The battle over the Digital Asset Market Clarity Act is increasingly being framed as something much bigger. For Senator Cynthia Lummis of Wyoming, the debate is ultimately about who will shape the rules of the next financial system and in her view, if the United States fails to act, other countries will move into that role. Speaking about the importance of the legislation, Lummis argued that a comprehensive regulatory framework would help ensure the United States remains the global standard-setter for digital assets rather than allowing rival powers to take the lead. In one of her strongest public statements on the issue, she wrote:

"America built the dollar-dominated financial system that has anchored global stability for a century. The Clarity Act ensures we build the next one. The time to act is now - before Beijing decides it will." Source 

The message reflects a growing argument among crypto supporters in Washington. Many lawmakers increasingly see them as part of a broader geopolitical competition over the future of finance. That argument has gained traction as countries around the world continue developing digital asset policies, central bank digital currency programs and blockchain-based financial infrastructure. Lummis reinforced that position in another statement, warning that regulatory uncertainty could create an opening for competing nations to influence global standards. She wrote:

"If the United States doesn't establish the global standard for digital asset regulation, someone else will.
China is not waiting. The Clarity Act is how America leads - and how we ensure our adversaries don't write the rules of the next financial era." Source 

The comments arrive at a critical moment for the legislation. After months of uncertainty, the Senate Banking Committee voted in May to advance the CLARITY Act, breathing new life into one of the most closely watched crypto bills in Congress. The legislation is designed to create a clearer framework for regulating digital assets in the United States. Supporters argue that current rules remain fragmented, leaving crypto companies uncertain about which regulators oversee different products and services. For an industry that has spent years calling for regulatory clarity, the bill represents one of the most significant legislative efforts to date.

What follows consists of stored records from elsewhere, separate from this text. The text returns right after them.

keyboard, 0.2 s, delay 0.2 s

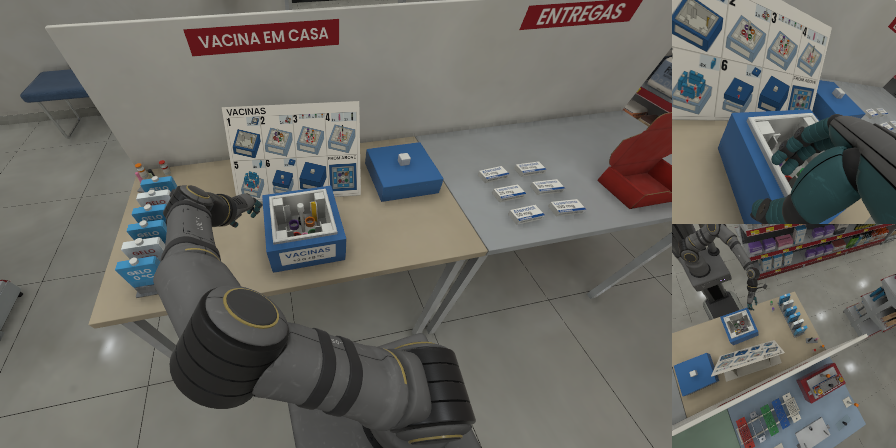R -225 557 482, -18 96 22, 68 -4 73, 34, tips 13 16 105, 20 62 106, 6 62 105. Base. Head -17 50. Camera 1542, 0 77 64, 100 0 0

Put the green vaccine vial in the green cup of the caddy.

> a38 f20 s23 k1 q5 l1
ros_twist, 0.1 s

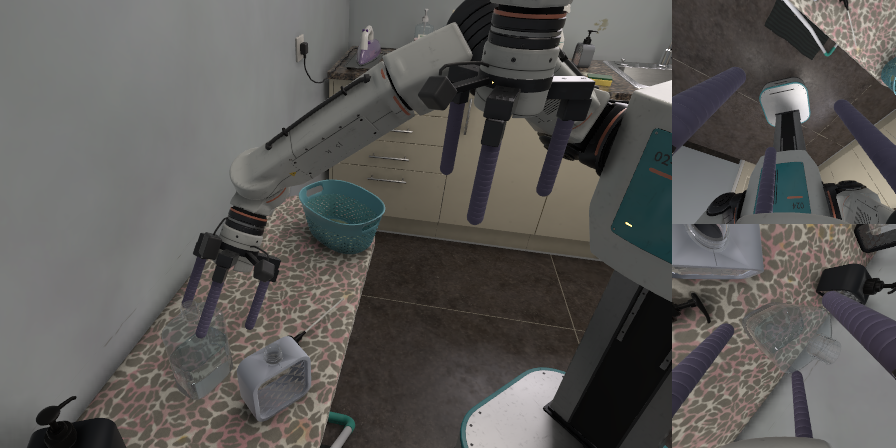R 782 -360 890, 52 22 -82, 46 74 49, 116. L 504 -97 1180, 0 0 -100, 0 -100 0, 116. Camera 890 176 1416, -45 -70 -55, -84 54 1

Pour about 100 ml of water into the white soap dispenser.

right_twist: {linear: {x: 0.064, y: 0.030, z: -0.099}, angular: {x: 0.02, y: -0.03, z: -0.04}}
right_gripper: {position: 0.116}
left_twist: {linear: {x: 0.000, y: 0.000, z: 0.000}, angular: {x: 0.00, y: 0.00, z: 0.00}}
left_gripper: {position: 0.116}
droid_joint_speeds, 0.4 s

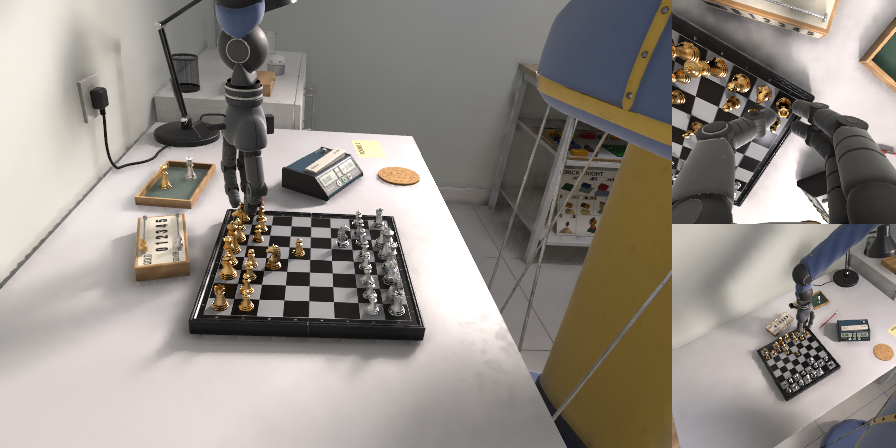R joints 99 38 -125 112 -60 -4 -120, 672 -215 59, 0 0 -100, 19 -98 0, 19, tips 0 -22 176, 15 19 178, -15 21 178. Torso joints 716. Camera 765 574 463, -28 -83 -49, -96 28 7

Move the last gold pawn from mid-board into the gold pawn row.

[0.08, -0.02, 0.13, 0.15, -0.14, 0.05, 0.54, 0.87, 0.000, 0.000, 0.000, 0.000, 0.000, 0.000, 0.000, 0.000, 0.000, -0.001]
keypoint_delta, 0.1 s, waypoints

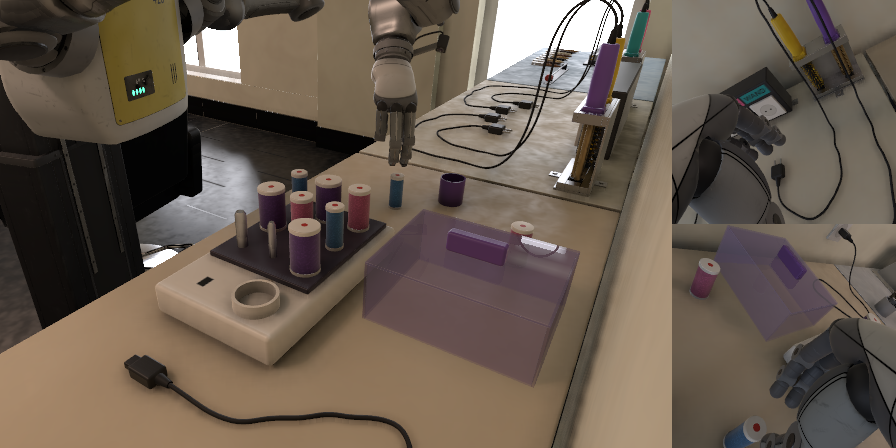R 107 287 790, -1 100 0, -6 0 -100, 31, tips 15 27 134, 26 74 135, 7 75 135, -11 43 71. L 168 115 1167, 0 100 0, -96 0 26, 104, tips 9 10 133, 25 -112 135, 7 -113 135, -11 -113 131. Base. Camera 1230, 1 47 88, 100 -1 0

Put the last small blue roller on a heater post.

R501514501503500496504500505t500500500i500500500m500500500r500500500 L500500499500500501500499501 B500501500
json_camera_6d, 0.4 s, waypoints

Why the CLARITY Act Matters Beyond Washington

Many industry participants view CLARITY ACT as a foundational piece of legislation that could determine how digital assets are regulated in the United States for years to come. One of the biggest challenges facing the crypto sector has been the lack of clear definitions around different types of digital assets. Companies have often found themselves navigating overlapping regulatory frameworks while facing uncertainty about compliance requirements. Supporters believe the CLARITY Act could address many of those issues by creating a more structured approach to oversight. That clarity matters because the United States remains one of the world's largest financial markets. Regulatory decisions made in Washington often influence how other jurisdictions approach similar issues. This is partly why Lummis continues to frame the debate in global terms. Her argument is not merely that the United States should regulate crypto. It is that whoever establishes workable rules first may influence how digital finance develops internationally.

Source: H.R.3633 - Digital Asset Market Clarity Act of 2025

The concern is particularly relevant as countries continue experimenting with blockchain technology, tokenized assets and digital payment systems. At the same time, the bill faces significant political hurdles. While the Senate Banking Committee has advanced the legislation, it still needs to pass both chambers of Congress before reaching the president's desk. That process becomes increasingly difficult as election season approaches. Lawmakers often find it harder to advance major legislation during politically charged periods, especially when competing priorities dominate congressional attention. Lummis has previously warned that missing the current legislative window could delay meaningful action for years. According to the senator, if the bill fails to become law during this cycle, a similar opportunity may not emerge again until around 2030. For crypto companies seeking certainty, that possibility carries major implications.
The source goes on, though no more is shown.